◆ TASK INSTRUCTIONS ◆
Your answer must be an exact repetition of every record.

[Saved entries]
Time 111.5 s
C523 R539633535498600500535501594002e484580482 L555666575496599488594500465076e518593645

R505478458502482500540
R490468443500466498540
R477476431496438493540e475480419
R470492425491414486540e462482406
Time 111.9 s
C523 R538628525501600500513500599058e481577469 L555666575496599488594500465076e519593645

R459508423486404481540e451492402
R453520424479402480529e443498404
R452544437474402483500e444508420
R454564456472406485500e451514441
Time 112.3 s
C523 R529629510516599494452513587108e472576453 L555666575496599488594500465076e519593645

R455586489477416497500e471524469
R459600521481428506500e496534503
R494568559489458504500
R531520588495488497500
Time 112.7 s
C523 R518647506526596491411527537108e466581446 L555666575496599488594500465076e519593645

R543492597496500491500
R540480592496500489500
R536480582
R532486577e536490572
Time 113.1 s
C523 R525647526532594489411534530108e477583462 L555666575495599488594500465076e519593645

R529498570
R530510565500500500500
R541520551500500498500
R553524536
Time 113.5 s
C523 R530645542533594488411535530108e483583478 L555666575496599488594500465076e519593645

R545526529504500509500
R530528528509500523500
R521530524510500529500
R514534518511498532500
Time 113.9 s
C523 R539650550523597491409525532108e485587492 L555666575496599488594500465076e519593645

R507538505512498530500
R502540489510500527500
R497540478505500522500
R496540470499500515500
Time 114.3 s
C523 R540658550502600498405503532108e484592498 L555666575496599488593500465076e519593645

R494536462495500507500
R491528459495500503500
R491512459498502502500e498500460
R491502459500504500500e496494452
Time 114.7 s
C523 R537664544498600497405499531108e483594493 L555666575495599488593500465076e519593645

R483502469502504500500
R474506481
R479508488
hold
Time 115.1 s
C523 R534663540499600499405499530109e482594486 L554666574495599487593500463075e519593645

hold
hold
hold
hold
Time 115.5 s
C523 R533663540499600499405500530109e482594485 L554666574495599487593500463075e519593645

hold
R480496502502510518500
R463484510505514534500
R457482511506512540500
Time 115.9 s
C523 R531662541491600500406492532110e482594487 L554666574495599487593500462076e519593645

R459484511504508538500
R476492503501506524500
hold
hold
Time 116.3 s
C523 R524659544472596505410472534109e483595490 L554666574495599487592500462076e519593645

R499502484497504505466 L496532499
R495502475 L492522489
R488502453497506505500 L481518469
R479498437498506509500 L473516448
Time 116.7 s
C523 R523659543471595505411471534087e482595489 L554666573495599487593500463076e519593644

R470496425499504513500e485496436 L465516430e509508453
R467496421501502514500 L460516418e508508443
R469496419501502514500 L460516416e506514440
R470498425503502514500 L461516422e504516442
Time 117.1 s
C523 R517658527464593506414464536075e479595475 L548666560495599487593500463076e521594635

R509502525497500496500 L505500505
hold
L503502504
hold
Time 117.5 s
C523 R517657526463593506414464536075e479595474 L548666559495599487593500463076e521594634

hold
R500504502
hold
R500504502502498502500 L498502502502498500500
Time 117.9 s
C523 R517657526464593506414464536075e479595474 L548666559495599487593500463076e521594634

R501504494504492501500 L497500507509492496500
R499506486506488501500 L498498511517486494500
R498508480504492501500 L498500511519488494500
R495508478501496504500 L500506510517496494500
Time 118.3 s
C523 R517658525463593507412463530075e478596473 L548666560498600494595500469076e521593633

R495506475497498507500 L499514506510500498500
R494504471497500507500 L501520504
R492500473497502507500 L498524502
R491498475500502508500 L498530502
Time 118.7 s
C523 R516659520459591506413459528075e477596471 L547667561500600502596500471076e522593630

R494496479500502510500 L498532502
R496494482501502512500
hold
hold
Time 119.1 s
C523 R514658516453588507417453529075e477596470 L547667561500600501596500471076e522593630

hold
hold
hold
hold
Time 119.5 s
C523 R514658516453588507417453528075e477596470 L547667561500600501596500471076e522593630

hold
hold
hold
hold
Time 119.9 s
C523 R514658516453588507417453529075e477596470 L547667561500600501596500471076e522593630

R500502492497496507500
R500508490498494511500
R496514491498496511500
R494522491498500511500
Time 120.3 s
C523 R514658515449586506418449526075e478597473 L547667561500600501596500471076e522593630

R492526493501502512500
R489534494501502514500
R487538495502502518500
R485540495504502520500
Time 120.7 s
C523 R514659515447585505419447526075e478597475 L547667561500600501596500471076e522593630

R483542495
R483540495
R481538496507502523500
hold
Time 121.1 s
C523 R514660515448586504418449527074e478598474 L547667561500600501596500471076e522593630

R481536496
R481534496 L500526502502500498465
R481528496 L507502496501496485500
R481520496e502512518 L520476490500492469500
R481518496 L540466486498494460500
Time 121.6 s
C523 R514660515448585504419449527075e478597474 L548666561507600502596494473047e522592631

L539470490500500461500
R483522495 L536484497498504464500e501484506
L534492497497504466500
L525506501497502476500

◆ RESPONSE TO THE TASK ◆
Time 111.5 s
C523 R539633535498600500535501594002e484580482 L555666575496599488594500465076e518593645

R505478458502482500540
R490468443500466498540
R477476431496438493540e475480419
R470492425491414486540e462482406
Time 111.9 s
C523 R538628525501600500513500599058e481577469 L555666575496599488594500465076e519593645

R459508423486404481540e451492402
R453520424479402480529e443498404
R452544437474402483500e444508420
R454564456472406485500e451514441
Time 112.3 s
C523 R529629510516599494452513587108e472576453 L555666575496599488594500465076e519593645

R455586489477416497500e471524469
R459600521481428506500e496534503
R494568559489458504500
R531520588495488497500
Time 112.7 s
C523 R518647506526596491411527537108e466581446 L555666575496599488594500465076e519593645

R543492597496500491500
R540480592496500489500
R536480582
R532486577e536490572
Time 113.1 s
C523 R525647526532594489411534530108e477583462 L555666575495599488594500465076e519593645

R529498570
R530510565500500500500
R541520551500500498500
R553524536
Time 113.5 s
C523 R530645542533594488411535530108e483583478 L555666575496599488594500465076e519593645

R545526529504500509500
R530528528509500523500
R521530524510500529500
R514534518511498532500
Time 113.9 s
C523 R539650550523597491409525532108e485587492 L555666575496599488594500465076e519593645

R507538505512498530500
R502540489510500527500
R497540478505500522500
R496540470499500515500
Time 114.3 s
C523 R540658550502600498405503532108e484592498 L555666575496599488593500465076e519593645

R494536462495500507500
R491528459495500503500
R491512459498502502500e498500460
R491502459500504500500e496494452
Time 114.7 s
C523 R537664544498600497405499531108e483594493 L555666575495599488593500465076e519593645

R483502469502504500500
R474506481
R479508488
hold
Time 115.1 s
C523 R534663540499600499405499530109e482594486 L554666574495599487593500463075e519593645

hold
hold
hold
hold
Time 115.5 s
C523 R533663540499600499405500530109e482594485 L554666574495599487593500463075e519593645

hold
R480496502502510518500
R463484510505514534500
R457482511506512540500
Time 115.9 s
C523 R531662541491600500406492532110e482594487 L554666574495599487593500462076e519593645

R459484511504508538500
R476492503501506524500
hold
hold
Time 116.3 s
C523 R524659544472596505410472534109e483595490 L554666574495599487592500462076e519593645

R499502484497504505466 L496532499
R495502475 L492522489
R488502453497506505500 L481518469
R479498437498506509500 L473516448
Time 116.7 s
C523 R523659543471595505411471534087e482595489 L554666573495599487593500463076e519593644

R470496425499504513500e485496436 L465516430e509508453
R467496421501502514500 L460516418e508508443
R469496419501502514500 L460516416e506514440
R470498425503502514500 L461516422e504516442
Time 117.1 s
C523 R517658527464593506414464536075e479595475 L548666560495599487593500463076e521594635

R509502525497500496500 L505500505
hold
L503502504
hold
Time 117.5 s
C523 R517657526463593506414464536075e479595474 L548666559495599487593500463076e521594634

hold
R500504502
hold
R500504502502498502500 L498502502502498500500
Time 117.9 s
C523 R517657526464593506414464536075e479595474 L548666559495599487593500463076e521594634

R501504494504492501500 L497500507509492496500
R499506486506488501500 L498498511517486494500
R498508480504492501500 L498500511519488494500
R495508478501496504500 L500506510517496494500
Time 118.3 s
C523 R517658525463593507412463530075e478596473 L548666560498600494595500469076e521593633

R495506475497498507500 L499514506510500498500
R494504471497500507500 L501520504
R492500473497502507500 L498524502
R491498475500502508500 L498530502
Time 118.7 s
C523 R516659520459591506413459528075e477596471 L547667561500600502596500471076e522593630

R494496479500502510500 L498532502
R496494482501502512500
hold
hold
Time 119.1 s
C523 R514658516453588507417453529075e477596470 L547667561500600501596500471076e522593630

hold
hold
hold
hold
Time 119.5 s
C523 R514658516453588507417453528075e477596470 L547667561500600501596500471076e522593630

hold
hold
hold
hold
Time 119.9 s
C523 R514658516453588507417453529075e477596470 L547667561500600501596500471076e522593630

R500502492497496507500
R500508490498494511500
R496514491498496511500
R494522491498500511500
Time 120.3 s
C523 R514658515449586506418449526075e478597473 L547667561500600501596500471076e522593630

R492526493501502512500
R489534494501502514500
R487538495502502518500
R485540495504502520500
Time 120.7 s
C523 R514659515447585505419447526075e478597475 L547667561500600501596500471076e522593630

R483542495
R483540495
R481538496507502523500
hold
Time 121.1 s
C523 R514660515448586504418449527074e478598474 L547667561500600501596500471076e522593630

R481536496
R481534496 L500526502502500498465
R481528496 L507502496501496485500
R481520496e502512518 L520476490500492469500
R481518496 L540466486498494460500
Time 121.6 s
C523 R514660515448585504419449527075e478597474 L548666561507600502596494473047e522592631

L539470490500500461500
R483522495 L536484497498504464500e501484506
L534492497497504466500
L525506501497502476500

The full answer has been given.